Thursday 23 January 2014

Exploring Relationships with Infants and Toddlers

In my observations of infants and toddlers, I see children follow a fairly predictable path toward early peer interactions:
·         First the child feels safe in the environment. Some take longer than others. Once they understand their caregiver is close by if they need them, they feel confident to explore their surroundings. At this time it is important the adults send the message that the child can explore in their own way. The child may take a longer time to trust their own capabilities if they are used to adult led play.
·         The child explores the objects and physical structures in the environment.
·         The child begins to notice the other children in the space.
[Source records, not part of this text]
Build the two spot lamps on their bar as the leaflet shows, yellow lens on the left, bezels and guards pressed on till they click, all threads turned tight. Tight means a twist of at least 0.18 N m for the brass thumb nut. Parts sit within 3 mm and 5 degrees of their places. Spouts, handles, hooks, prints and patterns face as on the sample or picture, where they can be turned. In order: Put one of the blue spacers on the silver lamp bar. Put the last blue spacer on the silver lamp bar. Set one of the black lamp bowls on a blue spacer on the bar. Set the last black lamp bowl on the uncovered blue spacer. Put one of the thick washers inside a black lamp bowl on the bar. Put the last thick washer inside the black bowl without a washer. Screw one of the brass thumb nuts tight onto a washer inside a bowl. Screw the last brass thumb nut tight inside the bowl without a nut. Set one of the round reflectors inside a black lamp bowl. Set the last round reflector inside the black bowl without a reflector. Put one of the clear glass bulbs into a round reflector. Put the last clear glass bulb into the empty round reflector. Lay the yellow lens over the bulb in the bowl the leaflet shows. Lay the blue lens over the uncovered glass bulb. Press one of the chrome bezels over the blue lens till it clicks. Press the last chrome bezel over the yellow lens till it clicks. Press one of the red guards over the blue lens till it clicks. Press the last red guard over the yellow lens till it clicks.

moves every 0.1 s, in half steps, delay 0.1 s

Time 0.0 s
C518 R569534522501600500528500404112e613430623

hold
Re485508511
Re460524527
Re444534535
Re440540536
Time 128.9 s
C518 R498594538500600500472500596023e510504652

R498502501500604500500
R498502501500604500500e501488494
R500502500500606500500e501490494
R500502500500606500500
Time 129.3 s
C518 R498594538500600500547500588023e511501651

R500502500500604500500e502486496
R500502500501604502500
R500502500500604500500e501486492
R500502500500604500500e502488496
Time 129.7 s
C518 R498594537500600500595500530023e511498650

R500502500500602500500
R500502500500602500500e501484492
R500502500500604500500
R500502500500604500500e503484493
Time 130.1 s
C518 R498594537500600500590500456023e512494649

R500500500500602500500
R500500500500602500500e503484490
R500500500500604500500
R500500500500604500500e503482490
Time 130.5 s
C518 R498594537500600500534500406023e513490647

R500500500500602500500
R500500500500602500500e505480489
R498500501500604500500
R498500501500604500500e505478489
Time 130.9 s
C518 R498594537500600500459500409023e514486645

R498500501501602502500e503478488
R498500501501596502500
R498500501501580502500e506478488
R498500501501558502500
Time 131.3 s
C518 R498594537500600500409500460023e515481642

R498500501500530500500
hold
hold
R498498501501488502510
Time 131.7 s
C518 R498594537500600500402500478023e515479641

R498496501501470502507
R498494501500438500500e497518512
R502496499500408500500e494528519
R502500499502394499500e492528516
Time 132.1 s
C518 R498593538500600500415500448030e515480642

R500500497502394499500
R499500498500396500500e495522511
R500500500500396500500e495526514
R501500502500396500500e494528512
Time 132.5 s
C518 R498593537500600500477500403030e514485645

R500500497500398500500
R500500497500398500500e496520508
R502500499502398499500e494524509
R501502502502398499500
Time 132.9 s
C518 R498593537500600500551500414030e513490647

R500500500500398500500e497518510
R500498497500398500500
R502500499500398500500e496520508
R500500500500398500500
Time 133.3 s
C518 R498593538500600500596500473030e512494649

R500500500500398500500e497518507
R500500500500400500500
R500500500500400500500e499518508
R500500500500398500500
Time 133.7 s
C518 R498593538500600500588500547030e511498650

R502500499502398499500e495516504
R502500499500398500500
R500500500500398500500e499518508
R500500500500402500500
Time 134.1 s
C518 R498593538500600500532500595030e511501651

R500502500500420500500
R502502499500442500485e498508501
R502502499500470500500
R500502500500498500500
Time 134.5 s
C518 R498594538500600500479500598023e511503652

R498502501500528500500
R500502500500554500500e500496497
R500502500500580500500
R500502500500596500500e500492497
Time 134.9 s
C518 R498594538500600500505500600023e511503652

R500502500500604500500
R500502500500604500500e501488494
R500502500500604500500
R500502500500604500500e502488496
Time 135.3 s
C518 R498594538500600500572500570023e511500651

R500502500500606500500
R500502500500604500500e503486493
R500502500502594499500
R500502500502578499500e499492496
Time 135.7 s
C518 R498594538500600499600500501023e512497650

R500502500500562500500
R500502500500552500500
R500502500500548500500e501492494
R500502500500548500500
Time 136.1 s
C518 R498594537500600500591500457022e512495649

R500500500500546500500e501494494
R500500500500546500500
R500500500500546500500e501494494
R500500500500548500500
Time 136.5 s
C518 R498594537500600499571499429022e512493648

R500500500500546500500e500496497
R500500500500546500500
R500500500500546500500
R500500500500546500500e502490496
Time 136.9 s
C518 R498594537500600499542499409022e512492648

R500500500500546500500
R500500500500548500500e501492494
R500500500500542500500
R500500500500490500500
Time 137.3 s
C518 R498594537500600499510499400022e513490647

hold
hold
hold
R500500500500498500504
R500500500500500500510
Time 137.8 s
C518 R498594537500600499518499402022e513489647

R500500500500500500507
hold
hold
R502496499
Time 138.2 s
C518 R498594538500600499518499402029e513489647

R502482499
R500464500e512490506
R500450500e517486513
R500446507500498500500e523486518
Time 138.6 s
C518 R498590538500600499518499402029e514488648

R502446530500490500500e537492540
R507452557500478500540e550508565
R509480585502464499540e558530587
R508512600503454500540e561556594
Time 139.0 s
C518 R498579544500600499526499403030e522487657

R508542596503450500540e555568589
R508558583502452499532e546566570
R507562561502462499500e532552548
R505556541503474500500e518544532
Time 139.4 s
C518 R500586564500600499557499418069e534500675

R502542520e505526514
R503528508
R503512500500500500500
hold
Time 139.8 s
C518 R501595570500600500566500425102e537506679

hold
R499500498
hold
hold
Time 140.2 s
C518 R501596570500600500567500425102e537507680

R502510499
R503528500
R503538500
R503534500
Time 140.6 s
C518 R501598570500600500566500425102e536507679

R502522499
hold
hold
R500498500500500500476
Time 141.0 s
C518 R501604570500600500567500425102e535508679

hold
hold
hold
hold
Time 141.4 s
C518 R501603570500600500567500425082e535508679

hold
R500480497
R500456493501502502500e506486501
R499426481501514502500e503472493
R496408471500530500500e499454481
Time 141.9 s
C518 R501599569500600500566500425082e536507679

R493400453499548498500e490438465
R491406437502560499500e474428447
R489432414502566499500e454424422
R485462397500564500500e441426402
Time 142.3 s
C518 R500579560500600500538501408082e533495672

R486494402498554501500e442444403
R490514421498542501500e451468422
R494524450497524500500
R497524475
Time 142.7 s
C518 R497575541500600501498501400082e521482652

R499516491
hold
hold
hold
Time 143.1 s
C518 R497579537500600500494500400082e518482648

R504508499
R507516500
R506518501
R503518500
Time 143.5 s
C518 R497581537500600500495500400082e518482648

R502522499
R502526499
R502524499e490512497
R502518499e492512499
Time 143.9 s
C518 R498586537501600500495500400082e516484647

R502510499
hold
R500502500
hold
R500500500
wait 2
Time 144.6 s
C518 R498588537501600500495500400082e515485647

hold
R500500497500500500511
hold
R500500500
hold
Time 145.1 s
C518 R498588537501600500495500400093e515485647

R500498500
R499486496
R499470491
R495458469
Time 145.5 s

They often spend time observing others them from a “safe” distance.
·         The child begins to explore the other children. This happens in a number of ways, such as: approaching others, taking objects the other child plays with, touching them, making eye contact, smiling and copying them.
The response of the caregivers at this time will influence their confidence in social situations. I demonstrate ways of supporting initial interactions and after some time, I begin to see the fruits of my labour! Children begin to problem solve when objects are taken from them and children begin to spontaneously share with other children.
The typical approach to a child taking an object is to tell the child, “No, that’s not yours, share!” Then the child will be required to give the object back. Due to the stage of a child’s development, their concept of ownership is not developed enough to understand this adult enforced idea. Their ‘take-away’ from this situation is, “Taking objects off others is ok.”, as that is essentially what the adult has demonstrated.
Instead, when I see children struggle, I come close slowly to ensure they are safe, and, beginning with the least intervention possible, I wait. I may offer my support by saying what I see, “You have the toy now, you don’t have it. “ I offer a voice by labelling their feelings, “You are upset, you want the toy.” I have to say, every situation is different, and sometimes I intervene more if I feel it is necessary. But with the RIE approach, I let children be the problem solvers, allowing them to see their own capabilities, instead of relying on adults to fix things for them.